BRIEF DESCRIPTION OF THE DRAWINGS

[0018] The patent or application file contains at least one drawing executed in color. Copies of this patent or patent application publication with color drawing(s) will be provided by the Office upon request and payment of the necessary fee. The above and other features and advantages of the present invention will become more apparent by describing in detail exemplary embodiments thereof with reference to the attached drawings in which:

[0019] FIG. 1 is a block diagram of a face detection apparatus according to an embodiment of the present invention;

[0020] FIG. 2 is a block diagram of a face view determiner illustrated in FIG. 1, according to an embodiment of the present invention;

[0021] FIGS. 3A through 3C illustrate Haar features applied to the present invention, and FIGS. 3D and 3E show examples in which the Haar features are applied to a facial image;

[0022] FIG. 4 is a block diagram of a non-face determiner illustrated in FIG. 1, according to an embodiment of the present invention;

[0023] FIG. 5 is a graph showing a Haar feature distribution corresponding to an arbitrary classifier;

[0024] FIG. 6 is a graph showing that the Haar feature distribution illustrated in FIG. 5 is divided into bins of a uniform size;

[0025] FIGS. 7A and 7B are flowcharts of a face detection process performed by the non-face determiner illustrated in FIG. 4, according to an embodiment of the present invention;

[0026] FIG. 8 illustrates view classes used in an embodiment of the present invention;

[0027] FIG. 9 is a diagram for describing the operation of the view estimator illustrated in FIG. 2;

[0028] FIG. 10 is a diagram for describing how the view estimator illustrated in FIG. 9 estimates a view class;

[0029] FIG. 11 is a block diagram of an independent view verifier illustrated in FIG. 2, according to an embodiment of the present invention; and

[0030] FIGS. 12 through 14 illustrate locations and view classes of facial images detected from a single frame image according to an embodiment of the present invention.

DETAILED DESCRIPTION OF THE INVENTION

[0031] The present invention will now be described in detail by explaining preferred embodiments of the invention with reference to the attached drawings.
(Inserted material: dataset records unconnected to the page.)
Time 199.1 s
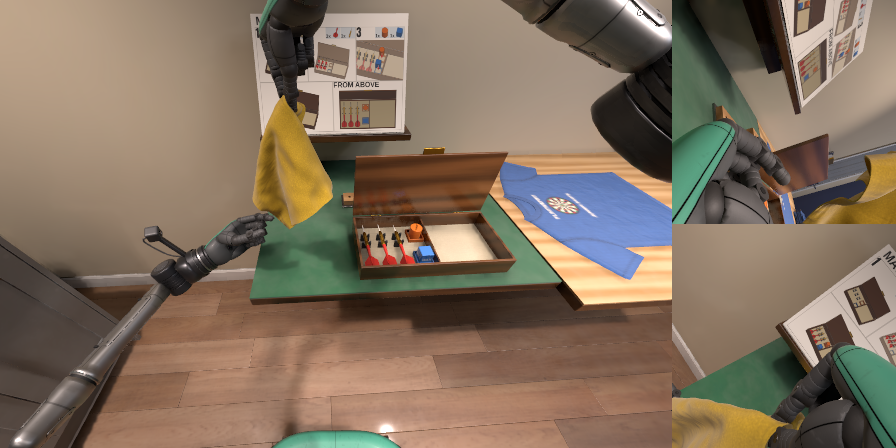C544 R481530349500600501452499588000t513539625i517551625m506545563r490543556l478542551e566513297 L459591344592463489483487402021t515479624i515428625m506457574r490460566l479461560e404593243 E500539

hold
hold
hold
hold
[0032] FIG. 1 is a block diagram of a face detection apparatus according to an embodiment of the present invention. Referring to FIG. 1, the face detection apparatus includes a non-face determiner 110, a face view determiner 130, and a face constructor 150.

[0033] The non-face determiner 110 determines whether a current sub-window image is a non-face sub-window image regardless of view, i.e. for all views. If it is determined that the current sub-window image is a non-face sub-window image, the non-face determiner 110 outputs a non-face detection result and receives a subsequent sub-window image. If it is determined that the current sub-window image is not a non-face sub-window image, the non-face determiner 110 provides the current sub-window image to the face view determiner.
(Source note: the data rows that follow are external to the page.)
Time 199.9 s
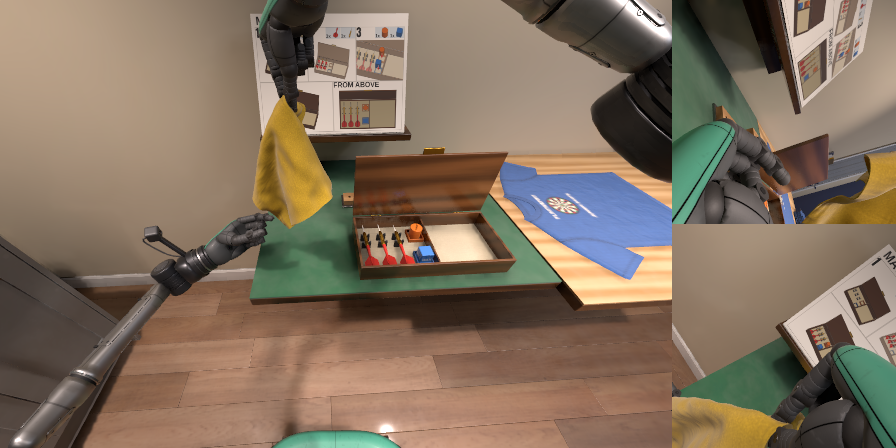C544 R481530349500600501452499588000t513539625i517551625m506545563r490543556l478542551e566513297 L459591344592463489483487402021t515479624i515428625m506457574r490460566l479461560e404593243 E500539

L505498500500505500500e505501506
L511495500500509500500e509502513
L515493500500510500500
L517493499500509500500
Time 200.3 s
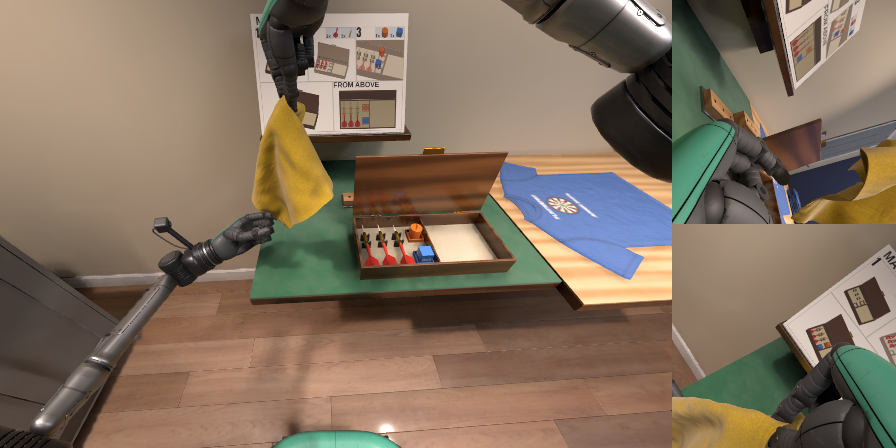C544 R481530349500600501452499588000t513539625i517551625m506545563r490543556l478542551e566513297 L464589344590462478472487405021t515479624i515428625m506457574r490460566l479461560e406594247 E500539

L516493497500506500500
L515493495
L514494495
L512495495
[0034] When it is determined that the current sub-window image corresponds to a face in a single frame image, the face view determiner 130 estimates at least one view class for the current sub-window image and determines a final view class of the face by independently verifying the estimated view class.
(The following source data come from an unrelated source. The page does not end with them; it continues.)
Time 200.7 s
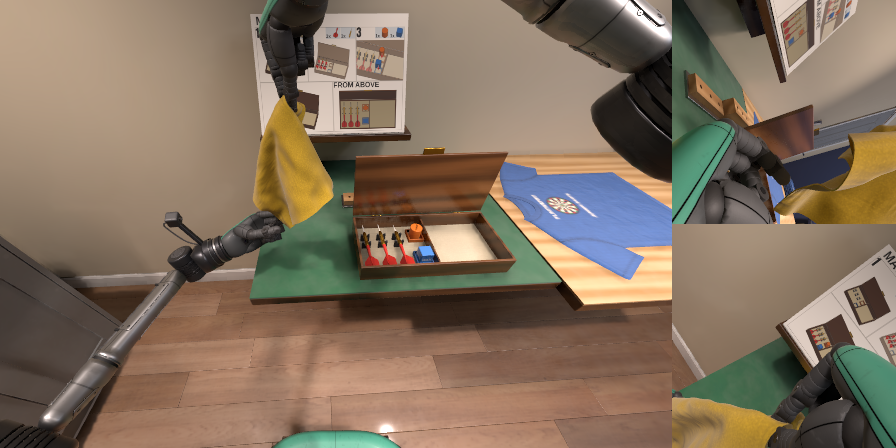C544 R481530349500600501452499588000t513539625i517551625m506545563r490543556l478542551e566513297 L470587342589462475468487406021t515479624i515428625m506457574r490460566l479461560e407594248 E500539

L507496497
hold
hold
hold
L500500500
[0035] The face constructor 150 constructs a face by combining sub-window images for which a final view class is determined by the face view determiner 130. The constructed face can be displayed in a relevant frame image, or coordinate information of the constructed face can be stored or transmitted.

[0036] FIG. 2 is a block diagram of the face view determiner 130 illustrated in FIG. 1, according to an embodiment of the present invention. Referring to FIG. 2, the face view determiner 130 includes a view estimator 210 and an independent view verifier 230.

[0037] The view estimator 210 estimates at least one view class for a current image corresponding to a face.

[0038] The independent view verifier 230 determines a final view class of the current image by independently verifying the view class estimated by the view estimator 210.

[0039] The operation of the non-face determiner 110 illustrated in FIG. 1 will now be described in more detail with reference to FIGS. 3 through 5.

[0040] The non-face determiner 110 has a cascaded structure of boosted classifiers operating with Haar features guaranteeing high speed and accuracy with simpler computation. Each classifier has learned simple face features by pre-receiving a plurality of facial images of various views. The face features used by the non-face determiner 110 are not limited to the Haar features, and wavelet features or other features can be used for the face features.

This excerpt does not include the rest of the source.